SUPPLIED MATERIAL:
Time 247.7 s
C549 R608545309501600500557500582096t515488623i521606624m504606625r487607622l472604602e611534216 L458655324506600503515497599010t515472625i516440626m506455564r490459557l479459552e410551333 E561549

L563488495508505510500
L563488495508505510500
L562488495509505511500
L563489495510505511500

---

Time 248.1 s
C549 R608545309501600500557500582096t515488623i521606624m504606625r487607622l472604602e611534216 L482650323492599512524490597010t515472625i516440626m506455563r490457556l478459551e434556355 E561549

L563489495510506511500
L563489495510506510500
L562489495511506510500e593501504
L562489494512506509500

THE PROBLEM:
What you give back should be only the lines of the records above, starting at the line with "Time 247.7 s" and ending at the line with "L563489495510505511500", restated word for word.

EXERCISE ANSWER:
Time 247.7 s
C549 R608545309501600500557500582096t515488623i521606624m504606625r487607622l472604602e611534216 L458655324506600503515497599010t515472625i516440626m506455564r490459557l479459552e410551333 E561549

L563488495508505510500
L563488495508505510500
L562488495509505511500
L563489495510505511500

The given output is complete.